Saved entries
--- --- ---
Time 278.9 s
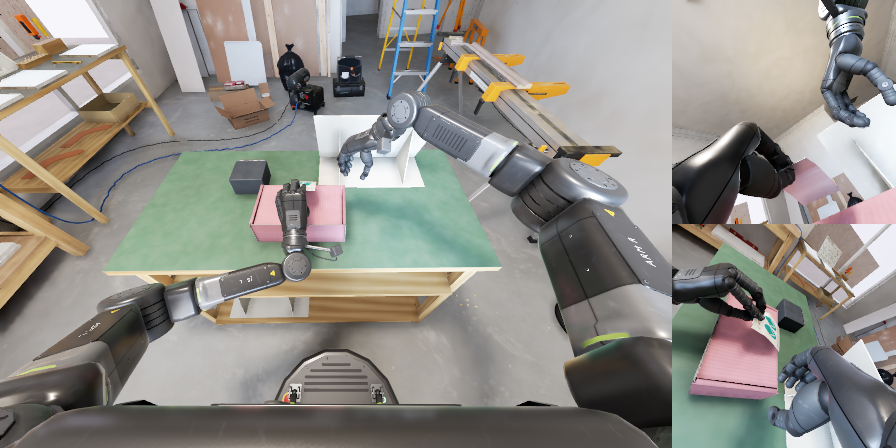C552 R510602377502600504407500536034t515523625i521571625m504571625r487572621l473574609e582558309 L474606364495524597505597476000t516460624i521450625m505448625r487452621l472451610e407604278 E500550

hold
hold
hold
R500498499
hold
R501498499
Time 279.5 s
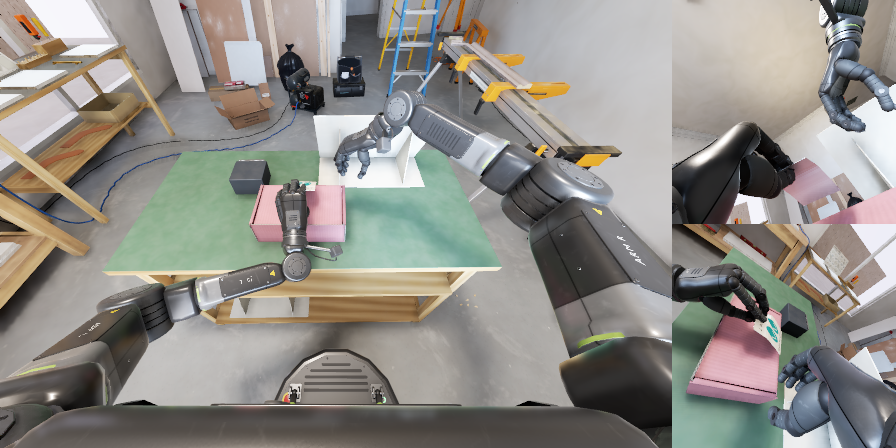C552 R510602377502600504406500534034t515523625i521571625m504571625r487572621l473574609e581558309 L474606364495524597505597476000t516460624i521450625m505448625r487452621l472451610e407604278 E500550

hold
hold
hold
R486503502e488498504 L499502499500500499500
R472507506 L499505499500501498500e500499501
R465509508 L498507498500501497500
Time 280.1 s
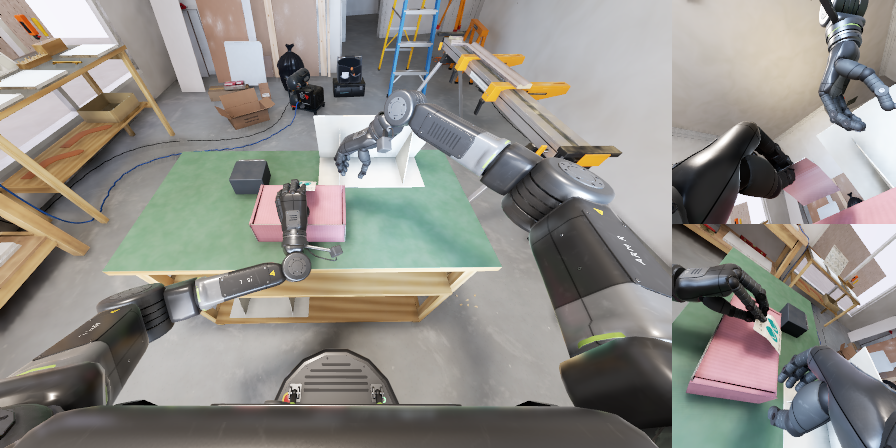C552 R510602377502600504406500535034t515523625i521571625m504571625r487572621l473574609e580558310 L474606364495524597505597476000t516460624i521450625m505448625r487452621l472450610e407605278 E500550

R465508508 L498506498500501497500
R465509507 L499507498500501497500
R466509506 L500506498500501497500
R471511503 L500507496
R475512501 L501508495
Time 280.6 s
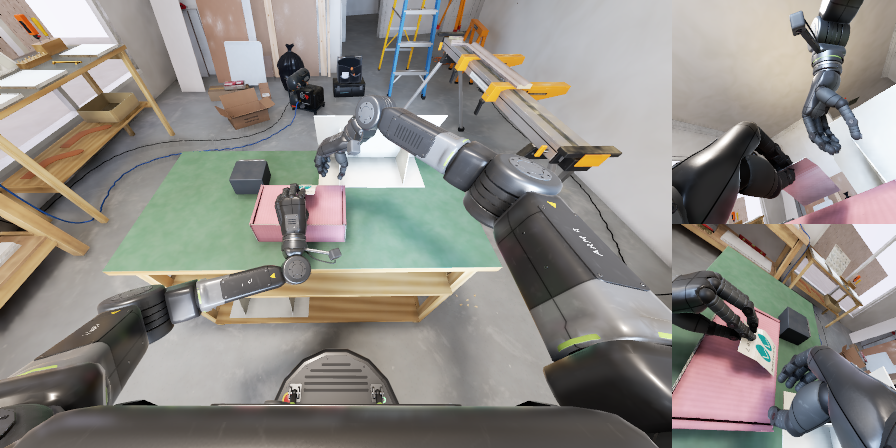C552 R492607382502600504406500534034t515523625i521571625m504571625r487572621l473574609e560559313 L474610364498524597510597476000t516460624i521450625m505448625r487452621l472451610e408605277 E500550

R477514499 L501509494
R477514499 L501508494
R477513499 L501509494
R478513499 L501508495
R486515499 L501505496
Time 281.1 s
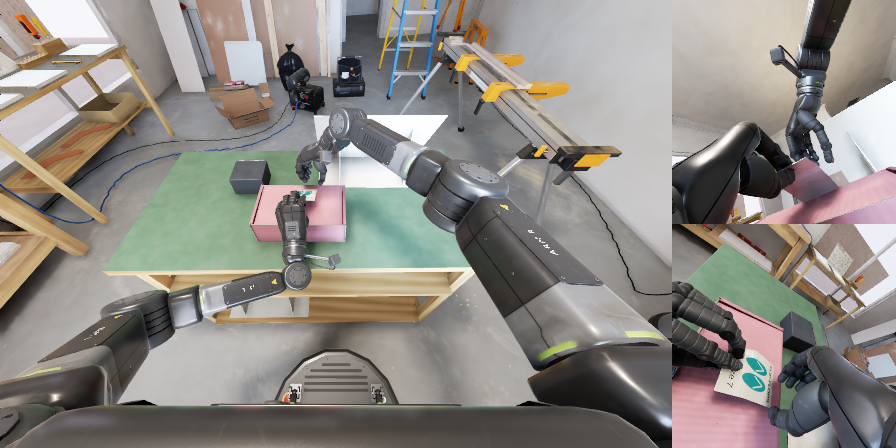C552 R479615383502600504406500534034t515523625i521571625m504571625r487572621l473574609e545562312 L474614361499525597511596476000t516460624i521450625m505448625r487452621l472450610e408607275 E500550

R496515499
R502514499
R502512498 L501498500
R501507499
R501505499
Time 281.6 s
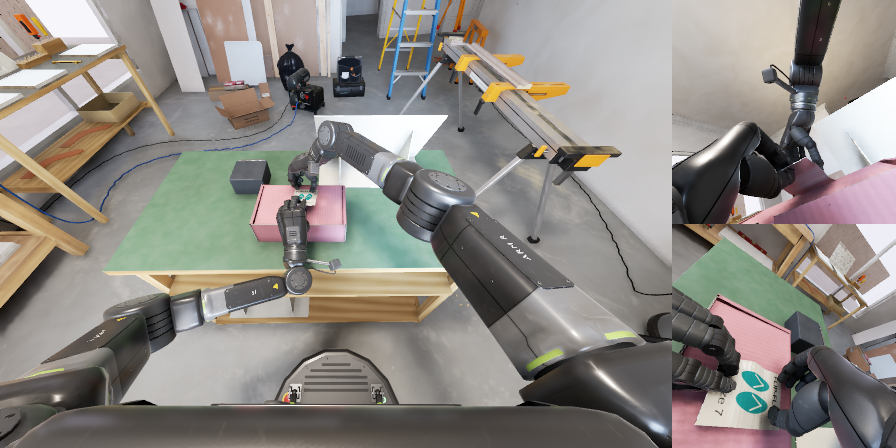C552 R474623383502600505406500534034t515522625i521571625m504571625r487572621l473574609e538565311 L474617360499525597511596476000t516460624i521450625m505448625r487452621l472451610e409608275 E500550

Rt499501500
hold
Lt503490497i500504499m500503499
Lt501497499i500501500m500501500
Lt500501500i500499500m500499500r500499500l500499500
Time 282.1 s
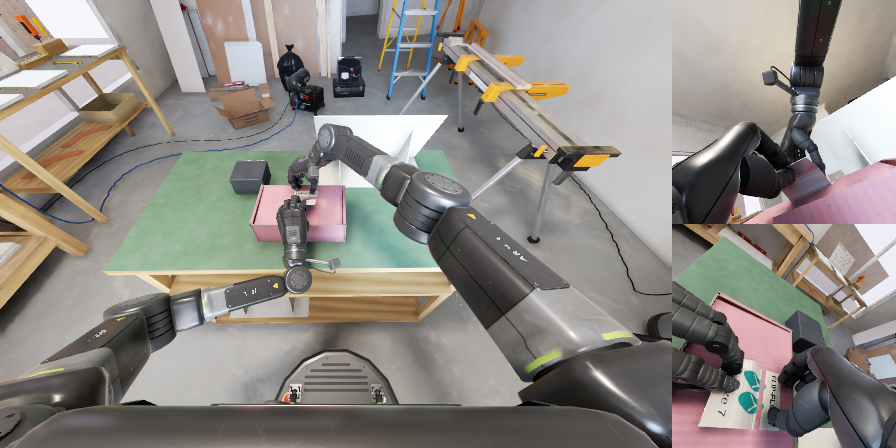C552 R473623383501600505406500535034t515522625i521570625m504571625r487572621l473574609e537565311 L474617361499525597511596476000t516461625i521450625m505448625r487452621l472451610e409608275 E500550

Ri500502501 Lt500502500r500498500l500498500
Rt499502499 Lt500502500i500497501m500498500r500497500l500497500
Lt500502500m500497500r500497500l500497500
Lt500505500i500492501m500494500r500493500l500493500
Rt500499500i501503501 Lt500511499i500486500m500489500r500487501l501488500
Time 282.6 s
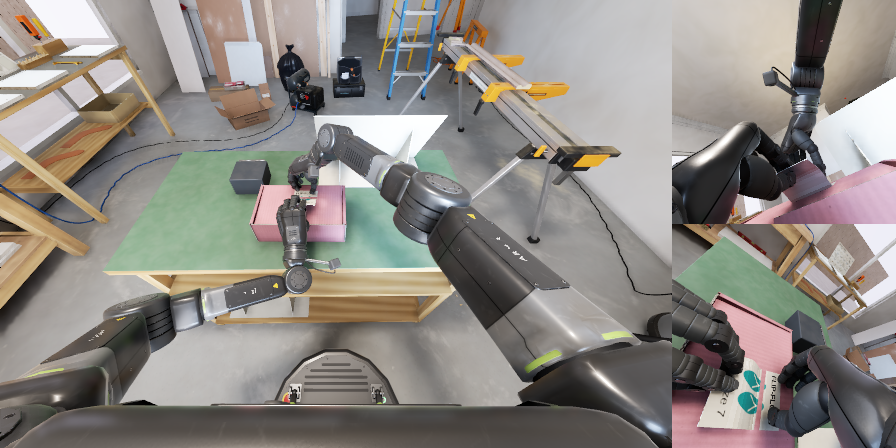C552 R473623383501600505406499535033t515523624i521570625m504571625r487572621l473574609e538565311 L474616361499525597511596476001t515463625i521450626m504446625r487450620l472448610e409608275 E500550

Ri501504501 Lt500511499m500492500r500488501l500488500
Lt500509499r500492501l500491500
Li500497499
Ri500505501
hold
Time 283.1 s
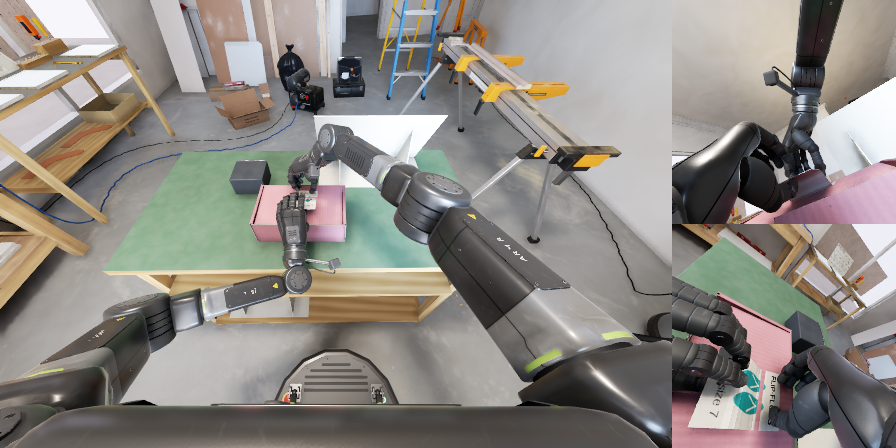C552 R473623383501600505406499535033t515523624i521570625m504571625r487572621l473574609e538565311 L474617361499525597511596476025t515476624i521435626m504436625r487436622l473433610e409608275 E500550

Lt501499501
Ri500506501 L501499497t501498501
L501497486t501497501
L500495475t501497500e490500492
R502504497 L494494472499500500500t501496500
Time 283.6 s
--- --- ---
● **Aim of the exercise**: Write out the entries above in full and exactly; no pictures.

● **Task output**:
Time 278.9 s
C552 R510602377502600504407500536034t515523625i521571625m504571625r487572621l473574609e582558309 L474606364495524597505597476000t516460624i521450625m505448625r487452621l472451610e407604278 E500550

hold
hold
hold
R500498499
hold
R501498499
Time 279.5 s
C552 R510602377502600504406500534034t515523625i521571625m504571625r487572621l473574609e581558309 L474606364495524597505597476000t516460624i521450625m505448625r487452621l472451610e407604278 E500550

hold
hold
hold
R486503502e488498504 L499502499500500499500
R472507506 L499505499500501498500e500499501
R465509508 L498507498500501497500
Time 280.1 s
C552 R510602377502600504406500535034t515523625i521571625m504571625r487572621l473574609e580558310 L474606364495524597505597476000t516460624i521450625m505448625r487452621l472450610e407605278 E500550

R465508508 L498506498500501497500
R465509507 L499507498500501497500
R466509506 L500506498500501497500
R471511503 L500507496
R475512501 L501508495
Time 280.6 s
C552 R492607382502600504406500534034t515523625i521571625m504571625r487572621l473574609e560559313 L474610364498524597510597476000t516460624i521450625m505448625r487452621l472451610e408605277 E500550

R477514499 L501509494
R477514499 L501508494
R477513499 L501509494
R478513499 L501508495
R486515499 L501505496
Time 281.1 s
C552 R479615383502600504406500534034t515523625i521571625m504571625r487572621l473574609e545562312 L474614361499525597511596476000t516460624i521450625m505448625r487452621l472450610e408607275 E500550

R496515499
R502514499
R502512498 L501498500
R501507499
R501505499
Time 281.6 s
C552 R474623383502600505406500534034t515522625i521571625m504571625r487572621l473574609e538565311 L474617360499525597511596476000t516460624i521450625m505448625r487452621l472451610e409608275 E500550

Rt499501500
hold
Lt503490497i500504499m500503499
Lt501497499i500501500m500501500
Lt500501500i500499500m500499500r500499500l500499500
Time 282.1 s
C552 R473623383501600505406500535034t515522625i521570625m504571625r487572621l473574609e537565311 L474617361499525597511596476000t516461625i521450625m505448625r487452621l472451610e409608275 E500550

Ri500502501 Lt500502500r500498500l500498500
Rt499502499 Lt500502500i500497501m500498500r500497500l500497500
Lt500502500m500497500r500497500l500497500
Lt500505500i500492501m500494500r500493500l500493500
Rt500499500i501503501 Lt500511499i500486500m500489500r500487501l501488500
Time 282.6 s
C552 R473623383501600505406499535033t515523624i521570625m504571625r487572621l473574609e538565311 L474616361499525597511596476001t515463625i521450626m504446625r487450620l472448610e409608275 E500550

Ri501504501 Lt500511499m500492500r500488501l500488500
Lt500509499r500492501l500491500
Li500497499
Ri500505501
hold
Time 283.1 s
C552 R473623383501600505406499535033t515523624i521570625m504571625r487572621l473574609e538565311 L474617361499525597511596476025t515476624i521435626m504436625r487436622l473433610e409608275 E500550

Lt501499501
Ri500506501 L501499497t501498501
L501497486t501497501
L500495475t501497500e490500492
R502504497 L494494472499500500500t501496500
Time 283.6 s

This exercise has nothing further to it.